Allen’s informative piece is worth reading, especially for little surprises like this:

Although Pope Francis is rightly celebrated for his humility and simplicity, the truth is that Benedict XVI contributed significantly to the “demystification” of the papal office well before Francis stepped onto the scene.

Here’s an example. Shortly after his election, Francis returned to the Casa del Clero in Rome where he’d been staying prior to the conclave in order to pack his own bag and pay his own bill, an episode that became part of his “man of the people” image.

Yet Benedict did much the same thing 11 years ago, returning to his apartment to pack up and then going around to thank the nuns who lived in the building for being good neighbors. In other words, Benedict was every bit as humble as his successor – arguably, in some ways, more so – even if that wasn’t always clear from his public image.

That Benedict made enough bold, unappreciated moves to be called a “reformer” gets a good argument from Allen, but I have always thought of him more as a Great Stabilizer — as though the papacies of John Paul II and Francis were ships kept steadied by the sturdy ballast of Benedict.

Would John Paul have been free to be John Paul — and all he became to the world — without the surety of Joseph Ratzinger so steady in service? John Paul was the “pilgrim” pope, traveling more than any before or since, becoming the first “rock star pope” and writing dense, often impenetrable philosophical treatises, while Benedict quietly supported him, wrote and taught with great theological clarity, dealt with curia politics and doctrinal matters and carried a great deal of responsibility on his shoulders, particularly as John Paul reached his culmination.

And ​now, I think Benedict is very much the ballast for Francis — who would not even be sitting as Peter, had Benedict not read the times and realized that no one was listening anymore; that something almost unthinkable was needed to reset the narrative and shake the assumptions of the world. I am still unpacking the lessons of trust and discernment that Benedict modeled for us when he threw the entire church — and by extension the whole world — into the path of the Holy Spirit. Francis often quotes Benedict, or references his work. He, perhaps better than anyone, understands the weight of what Benedict did, and why.
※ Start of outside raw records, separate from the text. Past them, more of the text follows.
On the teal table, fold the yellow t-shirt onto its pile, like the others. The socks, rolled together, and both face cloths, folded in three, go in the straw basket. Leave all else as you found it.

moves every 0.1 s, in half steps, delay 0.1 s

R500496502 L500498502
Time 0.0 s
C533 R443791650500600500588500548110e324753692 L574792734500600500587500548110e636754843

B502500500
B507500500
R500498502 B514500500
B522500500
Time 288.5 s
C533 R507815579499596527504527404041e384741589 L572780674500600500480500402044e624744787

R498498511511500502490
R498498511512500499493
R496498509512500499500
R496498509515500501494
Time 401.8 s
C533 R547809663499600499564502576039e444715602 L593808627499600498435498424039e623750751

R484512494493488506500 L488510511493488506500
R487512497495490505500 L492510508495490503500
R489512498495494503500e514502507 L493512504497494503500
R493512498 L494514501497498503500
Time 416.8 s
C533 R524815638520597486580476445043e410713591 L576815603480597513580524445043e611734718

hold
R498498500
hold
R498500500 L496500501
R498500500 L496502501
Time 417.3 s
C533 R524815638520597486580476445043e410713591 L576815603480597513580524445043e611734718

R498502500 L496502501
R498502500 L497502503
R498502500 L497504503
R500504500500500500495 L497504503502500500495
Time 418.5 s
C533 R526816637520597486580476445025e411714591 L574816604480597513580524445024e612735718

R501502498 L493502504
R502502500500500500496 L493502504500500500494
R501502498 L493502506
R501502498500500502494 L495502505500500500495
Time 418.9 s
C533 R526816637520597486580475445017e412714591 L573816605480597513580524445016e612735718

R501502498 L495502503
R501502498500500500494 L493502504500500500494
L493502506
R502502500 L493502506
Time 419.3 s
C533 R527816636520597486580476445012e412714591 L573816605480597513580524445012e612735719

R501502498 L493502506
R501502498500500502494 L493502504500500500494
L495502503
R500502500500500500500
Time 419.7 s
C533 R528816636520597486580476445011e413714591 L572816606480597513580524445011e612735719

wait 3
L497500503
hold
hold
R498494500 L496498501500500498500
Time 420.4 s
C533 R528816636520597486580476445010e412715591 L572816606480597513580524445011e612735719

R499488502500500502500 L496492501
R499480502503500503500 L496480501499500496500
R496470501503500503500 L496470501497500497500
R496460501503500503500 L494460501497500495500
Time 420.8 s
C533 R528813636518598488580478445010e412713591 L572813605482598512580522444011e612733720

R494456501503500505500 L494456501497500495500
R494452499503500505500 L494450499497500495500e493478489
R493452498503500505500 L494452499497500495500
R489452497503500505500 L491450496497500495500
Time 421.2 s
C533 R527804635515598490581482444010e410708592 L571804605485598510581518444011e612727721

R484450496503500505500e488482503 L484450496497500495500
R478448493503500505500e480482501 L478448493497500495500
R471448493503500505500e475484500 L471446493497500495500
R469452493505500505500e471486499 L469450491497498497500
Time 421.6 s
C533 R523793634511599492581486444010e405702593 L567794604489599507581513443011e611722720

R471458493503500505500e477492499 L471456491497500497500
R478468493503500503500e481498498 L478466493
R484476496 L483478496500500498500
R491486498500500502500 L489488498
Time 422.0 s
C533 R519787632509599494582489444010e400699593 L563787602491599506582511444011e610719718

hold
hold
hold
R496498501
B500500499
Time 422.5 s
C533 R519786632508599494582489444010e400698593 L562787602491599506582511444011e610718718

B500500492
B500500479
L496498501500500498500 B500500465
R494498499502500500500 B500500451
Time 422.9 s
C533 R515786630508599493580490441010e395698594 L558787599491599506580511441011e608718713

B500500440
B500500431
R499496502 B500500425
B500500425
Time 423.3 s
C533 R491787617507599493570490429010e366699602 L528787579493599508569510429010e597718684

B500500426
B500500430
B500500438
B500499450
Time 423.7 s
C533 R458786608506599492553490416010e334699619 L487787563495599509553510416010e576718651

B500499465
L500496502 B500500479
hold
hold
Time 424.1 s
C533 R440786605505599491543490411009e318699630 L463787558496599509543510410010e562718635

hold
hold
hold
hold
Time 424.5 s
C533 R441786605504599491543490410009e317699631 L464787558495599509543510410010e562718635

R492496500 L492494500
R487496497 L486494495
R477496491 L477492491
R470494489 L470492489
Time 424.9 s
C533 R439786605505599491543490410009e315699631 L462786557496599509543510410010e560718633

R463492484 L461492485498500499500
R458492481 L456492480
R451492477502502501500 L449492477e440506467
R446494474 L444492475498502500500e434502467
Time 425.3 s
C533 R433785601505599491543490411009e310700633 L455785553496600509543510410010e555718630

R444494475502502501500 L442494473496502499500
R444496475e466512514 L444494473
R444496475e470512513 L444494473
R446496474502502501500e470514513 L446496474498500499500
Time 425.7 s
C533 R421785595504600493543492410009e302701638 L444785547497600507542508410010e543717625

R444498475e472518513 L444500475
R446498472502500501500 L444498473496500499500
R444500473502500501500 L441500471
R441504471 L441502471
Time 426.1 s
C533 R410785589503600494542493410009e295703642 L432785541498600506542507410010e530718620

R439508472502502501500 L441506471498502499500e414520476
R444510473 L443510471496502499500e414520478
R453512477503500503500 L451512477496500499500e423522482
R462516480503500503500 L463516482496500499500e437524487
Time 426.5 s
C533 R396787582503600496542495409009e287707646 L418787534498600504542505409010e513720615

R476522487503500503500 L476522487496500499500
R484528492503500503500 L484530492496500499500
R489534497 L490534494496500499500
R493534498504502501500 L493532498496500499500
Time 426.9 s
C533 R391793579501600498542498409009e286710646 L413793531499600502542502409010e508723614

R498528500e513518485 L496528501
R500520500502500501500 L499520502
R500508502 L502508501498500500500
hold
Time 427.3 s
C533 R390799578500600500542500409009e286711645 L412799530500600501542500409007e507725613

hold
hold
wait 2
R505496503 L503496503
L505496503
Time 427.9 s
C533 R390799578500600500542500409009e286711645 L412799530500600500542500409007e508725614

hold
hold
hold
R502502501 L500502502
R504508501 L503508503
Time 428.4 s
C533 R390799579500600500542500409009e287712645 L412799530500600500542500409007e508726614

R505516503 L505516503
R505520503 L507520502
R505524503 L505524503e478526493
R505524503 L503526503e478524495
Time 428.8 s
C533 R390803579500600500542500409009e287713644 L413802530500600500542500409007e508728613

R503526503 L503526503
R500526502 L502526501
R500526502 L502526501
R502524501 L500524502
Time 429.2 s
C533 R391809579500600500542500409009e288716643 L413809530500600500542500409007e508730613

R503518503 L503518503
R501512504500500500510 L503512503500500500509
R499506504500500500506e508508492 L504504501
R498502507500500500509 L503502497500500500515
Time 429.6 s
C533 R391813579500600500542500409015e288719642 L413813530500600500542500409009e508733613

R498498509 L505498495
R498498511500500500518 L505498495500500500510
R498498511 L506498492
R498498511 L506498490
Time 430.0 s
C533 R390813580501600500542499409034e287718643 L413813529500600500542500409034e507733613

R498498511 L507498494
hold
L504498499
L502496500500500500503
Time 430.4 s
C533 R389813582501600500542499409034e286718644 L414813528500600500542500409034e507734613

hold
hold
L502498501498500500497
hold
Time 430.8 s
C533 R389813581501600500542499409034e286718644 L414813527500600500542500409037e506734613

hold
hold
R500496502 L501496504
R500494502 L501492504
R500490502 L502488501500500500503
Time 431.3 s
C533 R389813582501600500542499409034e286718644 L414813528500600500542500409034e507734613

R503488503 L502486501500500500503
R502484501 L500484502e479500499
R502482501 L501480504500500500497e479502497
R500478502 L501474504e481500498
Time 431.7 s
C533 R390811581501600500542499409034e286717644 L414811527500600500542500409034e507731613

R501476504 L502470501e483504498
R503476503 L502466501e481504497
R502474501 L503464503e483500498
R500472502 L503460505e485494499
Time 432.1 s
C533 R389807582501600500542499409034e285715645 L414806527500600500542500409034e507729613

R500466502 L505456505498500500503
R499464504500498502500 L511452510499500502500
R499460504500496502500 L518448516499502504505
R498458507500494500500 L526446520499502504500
Some might scoff at the idea of Benedict being a “stabilizer” when his resignation brought us a pope so eager to “make a mess”. But Benedict, the great teacher, demonstrated with his action an implacable trust in the Holy Spirit; his faith that God’s hand is in all things; that — as Philip Neri said, “All of God’s purposes are to the good, although we may not always understand this we can trust in it.”

Trust, Benedict does. His actions speak of a confidence that the church will not crumble over the actions of any single man, or even an assault of ideas, because Christ told us it would not. That is, in fact, a very stabilizing, very steadying lesson to the world, if the world can absorb it: trust that we none of us matter except as God will use our lives and what we make of them, toward his own good end.

John Paul, Benedict and Francis are all men who have hugely impacted the world, both secular and sacred, perhaps more than most of us can appreciate. But it seems to me that Joseph Ratzinger/Pope Benedict was unique in that he managed to bring to the church whatever needed shoring-up; in every capacity in which he served, he was the steady, hard-working fellow quietly doing what needed to be done, and asking for nothing. He has been the deeply-anchored, stable, and largely-unappreciated pole around which two ​dynamic and ​larger-than-life papacies could spin.

When a centering pole is solid and well-anchored, it tends not to be thought about, because it is simply doing what it is supposed to do, as the touchingly humble Benedict would likely be the first to say.